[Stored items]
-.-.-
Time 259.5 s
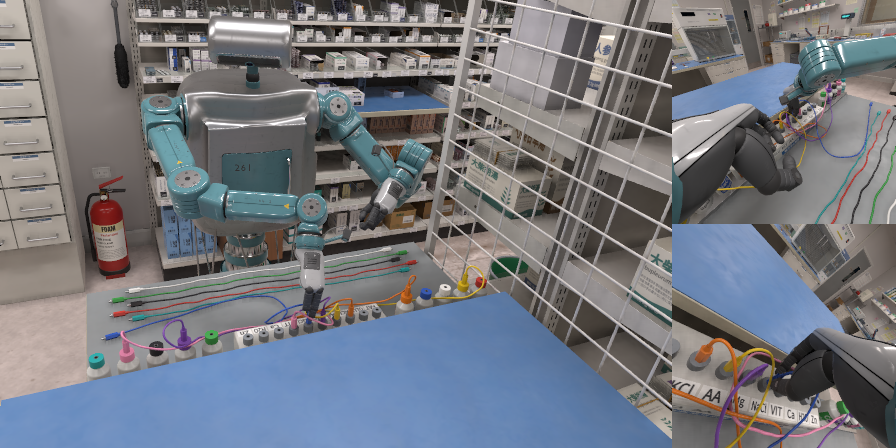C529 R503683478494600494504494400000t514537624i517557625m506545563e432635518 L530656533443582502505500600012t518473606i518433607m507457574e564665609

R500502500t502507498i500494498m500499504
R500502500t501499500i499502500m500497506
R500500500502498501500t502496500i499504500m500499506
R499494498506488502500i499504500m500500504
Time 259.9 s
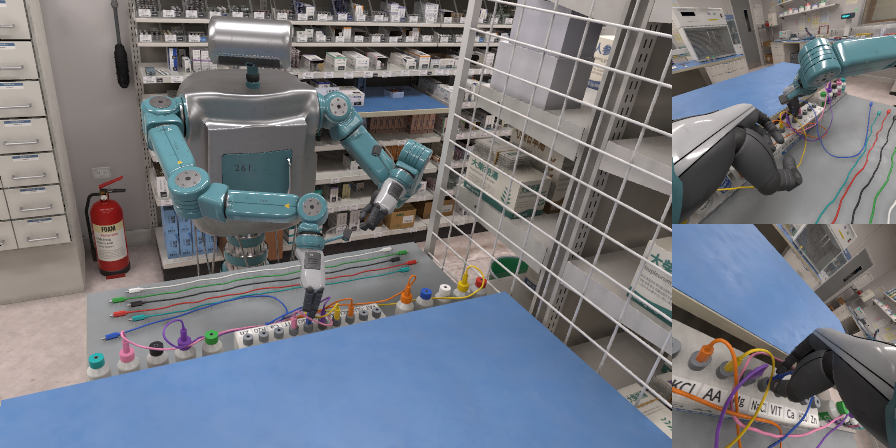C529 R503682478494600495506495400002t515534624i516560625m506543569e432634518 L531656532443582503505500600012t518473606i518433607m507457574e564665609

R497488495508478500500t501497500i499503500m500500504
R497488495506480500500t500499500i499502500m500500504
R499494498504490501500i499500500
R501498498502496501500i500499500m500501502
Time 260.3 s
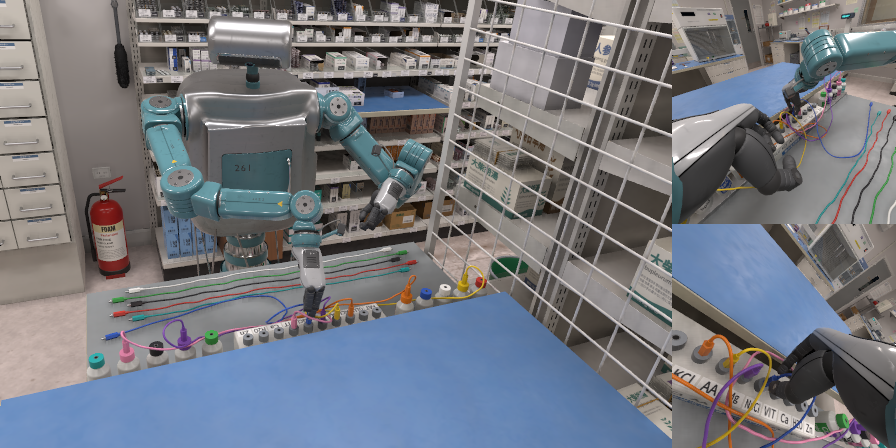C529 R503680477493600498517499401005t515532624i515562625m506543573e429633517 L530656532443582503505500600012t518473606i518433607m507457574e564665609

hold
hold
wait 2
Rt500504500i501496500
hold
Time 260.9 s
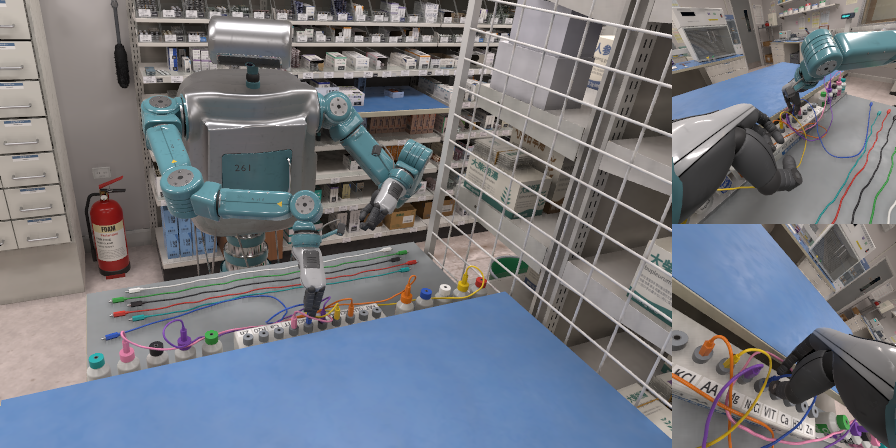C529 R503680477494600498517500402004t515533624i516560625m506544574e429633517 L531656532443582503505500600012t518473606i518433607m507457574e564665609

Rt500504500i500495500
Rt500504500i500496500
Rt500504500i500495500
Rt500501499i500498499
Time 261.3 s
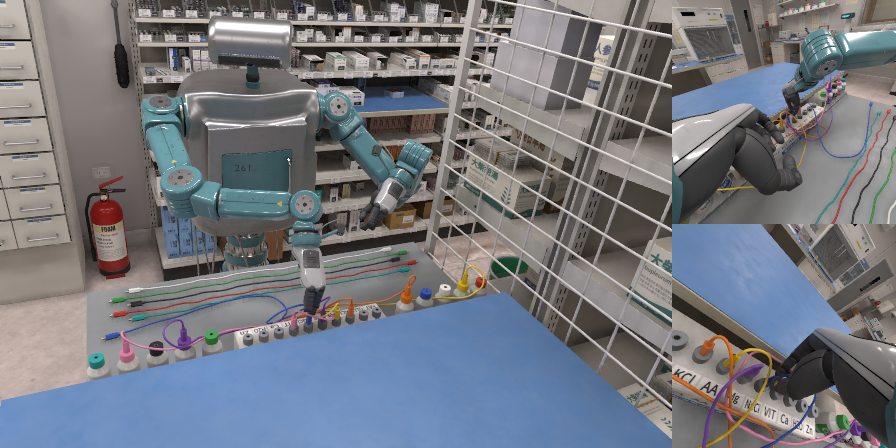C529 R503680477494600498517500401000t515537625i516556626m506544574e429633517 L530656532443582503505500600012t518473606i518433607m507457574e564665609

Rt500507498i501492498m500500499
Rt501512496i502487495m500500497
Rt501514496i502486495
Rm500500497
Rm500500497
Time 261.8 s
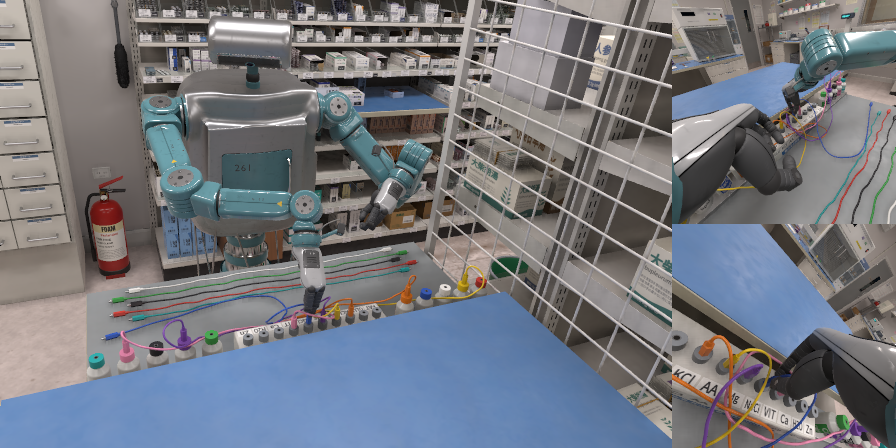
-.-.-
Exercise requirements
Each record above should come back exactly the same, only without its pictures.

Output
Time 259.5 s
C529 R503683478494600494504494400000t514537624i517557625m506545563e432635518 L530656533443582502505500600012t518473606i518433607m507457574e564665609

R500502500t502507498i500494498m500499504
R500502500t501499500i499502500m500497506
R500500500502498501500t502496500i499504500m500499506
R499494498506488502500i499504500m500500504
Time 259.9 s
C529 R503682478494600495506495400002t515534624i516560625m506543569e432634518 L531656532443582503505500600012t518473606i518433607m507457574e564665609

R497488495508478500500t501497500i499503500m500500504
R497488495506480500500t500499500i499502500m500500504
R499494498504490501500i499500500
R501498498502496501500i500499500m500501502
Time 260.3 s
C529 R503680477493600498517499401005t515532624i515562625m506543573e429633517 L530656532443582503505500600012t518473606i518433607m507457574e564665609

hold
hold
wait 2
Rt500504500i501496500
hold
Time 260.9 s
C529 R503680477494600498517500402004t515533624i516560625m506544574e429633517 L531656532443582503505500600012t518473606i518433607m507457574e564665609

Rt500504500i500495500
Rt500504500i500496500
Rt500504500i500495500
Rt500501499i500498499
Time 261.3 s
C529 R503680477494600498517500401000t515537625i516556626m506544574e429633517 L530656532443582503505500600012t518473606i518433607m507457574e564665609

Rt500507498i501492498m500500499
Rt501512496i502487495m500500497
Rt501514496i502486495
Rm500500497
Rm500500497
Time 261.8 s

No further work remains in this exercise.